Gabelli Funds portfolio manager Justin Bergner's observation is extremely accurate: “The end of the year feels more like back-and-forth fluctuations.” These fluctuations are not random, but systematic: a downward fluctuation washout from the 24th to the 27th, and an upward fluctuation to build a position from the 28th to the 31st. Understanding this rhythm allows us to turn passivity into proactivity.

Artificial intelligence-related stocks rebounded last week after a recent pullback. Oracle's stock price surged significantly as TikTok agreed to sell its U.S. business to a new joint venture that includes Oracle. Nvidia's stock price also saw a rebound. However, investors are closely watching whether AI stocks can maintain their leadership as the year comes to a close, especially amid concerns about the high valuations of tech stocks, with funds rotating into cheaper sectors.

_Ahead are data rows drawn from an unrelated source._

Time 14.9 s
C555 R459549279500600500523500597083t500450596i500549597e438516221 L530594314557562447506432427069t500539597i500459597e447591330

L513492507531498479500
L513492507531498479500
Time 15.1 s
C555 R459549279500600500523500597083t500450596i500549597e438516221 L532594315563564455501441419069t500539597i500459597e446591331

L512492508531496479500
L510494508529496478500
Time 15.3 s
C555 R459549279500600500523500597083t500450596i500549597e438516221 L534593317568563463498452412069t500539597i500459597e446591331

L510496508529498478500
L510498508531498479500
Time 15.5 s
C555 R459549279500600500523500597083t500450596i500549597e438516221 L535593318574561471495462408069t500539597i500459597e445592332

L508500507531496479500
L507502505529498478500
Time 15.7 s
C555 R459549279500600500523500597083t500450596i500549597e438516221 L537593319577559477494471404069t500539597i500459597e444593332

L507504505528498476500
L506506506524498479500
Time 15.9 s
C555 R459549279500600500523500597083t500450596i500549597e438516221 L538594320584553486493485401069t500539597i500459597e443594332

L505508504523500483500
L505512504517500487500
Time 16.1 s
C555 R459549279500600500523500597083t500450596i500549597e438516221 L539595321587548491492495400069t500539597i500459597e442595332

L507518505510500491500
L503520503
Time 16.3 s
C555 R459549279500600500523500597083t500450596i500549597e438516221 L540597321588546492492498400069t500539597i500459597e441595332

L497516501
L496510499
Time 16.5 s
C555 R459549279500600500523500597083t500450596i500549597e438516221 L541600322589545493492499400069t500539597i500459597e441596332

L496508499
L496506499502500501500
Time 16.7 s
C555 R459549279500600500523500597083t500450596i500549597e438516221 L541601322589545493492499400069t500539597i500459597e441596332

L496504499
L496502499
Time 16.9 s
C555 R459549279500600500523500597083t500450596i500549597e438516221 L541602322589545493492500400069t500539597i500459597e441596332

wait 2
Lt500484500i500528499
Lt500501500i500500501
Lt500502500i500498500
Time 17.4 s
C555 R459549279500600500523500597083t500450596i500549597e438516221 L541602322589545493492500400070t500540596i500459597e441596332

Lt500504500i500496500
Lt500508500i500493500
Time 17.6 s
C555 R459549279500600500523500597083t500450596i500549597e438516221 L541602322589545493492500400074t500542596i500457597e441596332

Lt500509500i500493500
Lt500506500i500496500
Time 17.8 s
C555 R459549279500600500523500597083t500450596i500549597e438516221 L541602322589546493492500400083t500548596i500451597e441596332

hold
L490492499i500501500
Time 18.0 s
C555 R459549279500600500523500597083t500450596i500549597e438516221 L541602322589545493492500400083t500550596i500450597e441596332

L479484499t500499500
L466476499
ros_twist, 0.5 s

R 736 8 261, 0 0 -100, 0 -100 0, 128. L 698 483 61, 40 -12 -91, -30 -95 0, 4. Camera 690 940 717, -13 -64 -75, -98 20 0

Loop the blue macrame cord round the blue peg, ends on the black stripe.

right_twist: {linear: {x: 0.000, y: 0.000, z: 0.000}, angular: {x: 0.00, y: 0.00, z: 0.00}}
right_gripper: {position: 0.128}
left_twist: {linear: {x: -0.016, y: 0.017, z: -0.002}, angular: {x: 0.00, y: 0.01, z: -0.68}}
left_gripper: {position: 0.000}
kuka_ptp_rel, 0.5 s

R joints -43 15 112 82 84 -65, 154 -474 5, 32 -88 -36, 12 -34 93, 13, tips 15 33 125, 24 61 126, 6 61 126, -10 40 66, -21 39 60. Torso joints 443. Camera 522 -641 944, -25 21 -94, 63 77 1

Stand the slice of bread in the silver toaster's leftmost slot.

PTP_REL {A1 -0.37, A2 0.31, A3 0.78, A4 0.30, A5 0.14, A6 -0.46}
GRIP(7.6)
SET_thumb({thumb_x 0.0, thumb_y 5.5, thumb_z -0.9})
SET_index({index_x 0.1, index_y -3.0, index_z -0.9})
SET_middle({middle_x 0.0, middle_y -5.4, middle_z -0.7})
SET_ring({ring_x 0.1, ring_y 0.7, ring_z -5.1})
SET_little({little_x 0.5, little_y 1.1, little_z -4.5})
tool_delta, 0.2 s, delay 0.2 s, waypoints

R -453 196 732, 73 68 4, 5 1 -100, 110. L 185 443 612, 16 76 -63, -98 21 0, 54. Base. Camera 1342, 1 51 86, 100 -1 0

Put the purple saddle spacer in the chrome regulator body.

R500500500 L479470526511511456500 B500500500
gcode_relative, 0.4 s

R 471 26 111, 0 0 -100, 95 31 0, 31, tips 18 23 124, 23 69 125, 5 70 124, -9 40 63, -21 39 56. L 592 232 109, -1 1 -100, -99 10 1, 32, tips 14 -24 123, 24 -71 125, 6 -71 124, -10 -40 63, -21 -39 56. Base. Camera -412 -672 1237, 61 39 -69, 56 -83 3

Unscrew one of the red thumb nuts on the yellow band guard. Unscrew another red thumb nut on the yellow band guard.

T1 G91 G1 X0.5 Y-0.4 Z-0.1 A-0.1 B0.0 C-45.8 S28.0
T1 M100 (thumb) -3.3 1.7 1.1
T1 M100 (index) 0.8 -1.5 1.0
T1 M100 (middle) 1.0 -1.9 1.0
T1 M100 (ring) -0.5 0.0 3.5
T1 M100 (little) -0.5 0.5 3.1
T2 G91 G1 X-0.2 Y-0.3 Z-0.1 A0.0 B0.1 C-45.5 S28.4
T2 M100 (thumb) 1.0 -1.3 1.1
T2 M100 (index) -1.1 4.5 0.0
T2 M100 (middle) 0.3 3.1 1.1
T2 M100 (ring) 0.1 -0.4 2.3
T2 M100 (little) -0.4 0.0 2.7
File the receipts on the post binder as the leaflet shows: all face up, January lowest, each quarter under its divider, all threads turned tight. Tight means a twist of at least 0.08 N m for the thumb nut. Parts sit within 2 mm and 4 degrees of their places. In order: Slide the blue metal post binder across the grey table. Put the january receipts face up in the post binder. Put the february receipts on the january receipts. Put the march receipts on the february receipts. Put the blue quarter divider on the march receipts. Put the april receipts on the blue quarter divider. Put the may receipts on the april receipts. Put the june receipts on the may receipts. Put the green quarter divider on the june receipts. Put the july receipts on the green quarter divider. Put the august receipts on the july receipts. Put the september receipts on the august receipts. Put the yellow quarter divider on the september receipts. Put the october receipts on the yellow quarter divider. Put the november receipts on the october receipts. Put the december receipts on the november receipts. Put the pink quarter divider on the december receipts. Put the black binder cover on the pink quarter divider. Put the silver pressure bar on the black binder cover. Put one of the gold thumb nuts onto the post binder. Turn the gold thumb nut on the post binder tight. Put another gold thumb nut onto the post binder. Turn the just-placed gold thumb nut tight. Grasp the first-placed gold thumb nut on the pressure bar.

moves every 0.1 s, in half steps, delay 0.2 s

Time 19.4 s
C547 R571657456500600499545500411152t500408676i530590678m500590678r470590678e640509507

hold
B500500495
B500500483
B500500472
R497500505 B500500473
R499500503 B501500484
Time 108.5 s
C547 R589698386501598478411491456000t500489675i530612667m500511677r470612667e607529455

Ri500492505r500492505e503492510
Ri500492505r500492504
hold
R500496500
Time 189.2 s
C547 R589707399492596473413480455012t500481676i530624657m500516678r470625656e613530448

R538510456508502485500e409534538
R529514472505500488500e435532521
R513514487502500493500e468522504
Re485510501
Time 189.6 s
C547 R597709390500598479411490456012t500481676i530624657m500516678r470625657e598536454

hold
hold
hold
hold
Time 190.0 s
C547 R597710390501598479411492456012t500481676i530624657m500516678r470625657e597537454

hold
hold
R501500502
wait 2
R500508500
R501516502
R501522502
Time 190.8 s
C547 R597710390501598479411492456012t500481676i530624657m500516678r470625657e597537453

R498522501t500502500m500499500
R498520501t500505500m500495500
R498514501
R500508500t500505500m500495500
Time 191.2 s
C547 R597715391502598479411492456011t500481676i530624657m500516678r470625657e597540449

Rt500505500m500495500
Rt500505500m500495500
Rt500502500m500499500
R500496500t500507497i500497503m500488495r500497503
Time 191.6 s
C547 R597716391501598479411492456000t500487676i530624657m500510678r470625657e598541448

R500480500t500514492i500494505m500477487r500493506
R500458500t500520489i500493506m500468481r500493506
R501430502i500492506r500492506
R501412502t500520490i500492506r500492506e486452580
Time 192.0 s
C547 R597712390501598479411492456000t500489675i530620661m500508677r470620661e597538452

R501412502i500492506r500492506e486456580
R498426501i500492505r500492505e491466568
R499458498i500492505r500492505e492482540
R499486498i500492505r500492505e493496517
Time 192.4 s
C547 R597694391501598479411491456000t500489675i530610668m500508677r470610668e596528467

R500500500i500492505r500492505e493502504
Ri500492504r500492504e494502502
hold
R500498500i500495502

The performance of the S&P 500 in the first half of December this year has been poor, showing a downward trend since the beginning of the month. However, investors should not give up hope for the Christmas rally. History shows that regardless of how December performs earlier, if we calculate from the last few days of the month, the U.S. stock market has traditionally performed well at the end of the year. The key is to understand the true starting point of the “Christmas rally”: it is not on the 24th-25th, but rather the window for building a position after institutions return and options expire from the 28th to the 31st.